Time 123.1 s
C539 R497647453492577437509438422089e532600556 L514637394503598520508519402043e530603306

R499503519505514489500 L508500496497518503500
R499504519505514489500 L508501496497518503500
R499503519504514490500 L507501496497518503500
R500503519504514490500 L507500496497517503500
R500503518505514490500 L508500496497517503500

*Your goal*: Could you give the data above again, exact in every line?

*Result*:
Time 123.1 s
C539 R497647453492577437509438422089e532600556 L514637394503598520508519402043e530603306

R499503519505514489500 L508500496497518503500
R499504519505514489500 L508501496497518503500
R499503519504514490500 L507501496497518503500
R500503519504514490500 L507500496497517503500
R500503518505514490500 L508500496497517503500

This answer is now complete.